The struggle to understand simple conversation, and consequently even feel involved in it, is very real, and very embarrassing. It wasn’t always this way; the changes started subtly and slipped under not only my own radar but previous doctors as well. There is hearing loss in my family so no doubt part of this is hereditary, but as a kid I also got ear infections like they were going out of style. Unfortunately, nobody pushed for me to get tubes put in my ears, to the point where each infection — including a couple that sent me to the ER — in a cruel twist of fate was silently taking notches out of my overall hearing.

Like any person growing up into adolescence and adulthood, I also listened to my share of loud music and frequented a few night clubs. Although I’ve never been a fan of headphones, I made up for it with a very powerful stereo system back in the day, and in my haste and stupidity put it to “good” use. I should’ve been aware of my past and been more proactive in watching the volume levels, but I was young and impervious in my own mind to heed any warnings, even if I had considered them. And the whole time, more silent notches.

High pitched sounds, the most important of them being in the human voice, were becoming muffled even with someone speaking in the same room.

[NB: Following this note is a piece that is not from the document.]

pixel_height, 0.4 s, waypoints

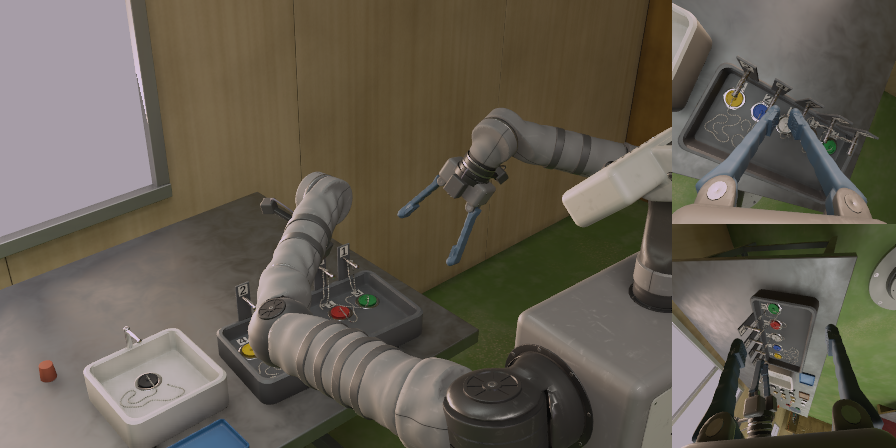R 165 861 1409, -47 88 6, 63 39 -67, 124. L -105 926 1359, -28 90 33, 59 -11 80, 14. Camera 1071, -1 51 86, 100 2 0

Eventually things were getting noticeable; volume on the radio and television being turned up, and the feeling that it was quiet outside and wondering where the birds or crickets were. Sadly, they were still there, I just couldn’t hear them. High pitched sounds, the most important of them being in the human voice, were becoming muffled even with someone speaking in the same room. As time went on, I had to be in the same room just to hear someone at all. And if there was any amount of background noise competing with the conversation in front of me, all bets were off.

I knew there was a problem, but sadly I was too embarrassed to tell anyone, or even ask them to speak up. I lost count of the number of times someone had spoken to me and I didn’t even acknowledge them because I couldn’t hear, meanwhile I’m thinking to myself that I look like I’m ignoring them, and therefore a complete asshole. Instead of reaching out and letting others know I had this condition, I hid behind that same embarrassment and used it as a shield. To this day, I’m sure there were conversations with me where I answered a question wrong, or completely misunderstood, and that person may have thought I was aloof.

Hearing loss is a very lonely and isolating disability.

All of those struggles being bad enough, the one that came next was the trigger that finally made me realize I needed hearing aids:

I couldn’t hear the fire alarm in our building.

My hearing loss had just become a matter of life and death, not just me missing out on things. Not only that, but untreated hearing loss can put you at higher risk of dementia due to the deterioration of the auditory neural pathways not being stimulated. Hearing loss is a very lonely and isolating disability. When everything around you is quiet and muffled, and even normally joyous sounds are no longer accessible to you, it’s even easier to sink back into your own bubble and retreat from the world.

The first time I wore my hearing aids in the evening and stepped out the back door, I was greeted by a literal orchestra of nature. I was almost brought to tears upon hearing all these things I had forgotten even existed, and rediscovering how alive everything around me was. Birds, crickets, even the cool evening breeze that previously I could only feel half the time but not hear. Like a child speaking his or her first word, it was a groundbreaking moment for me that hammered home how I shouldn’t have let my shame deter me from dealing with this for so long.

I’m not just living with this disability, I’m overcoming it. And in doing so, I’m casting off that lonely silence once and for all.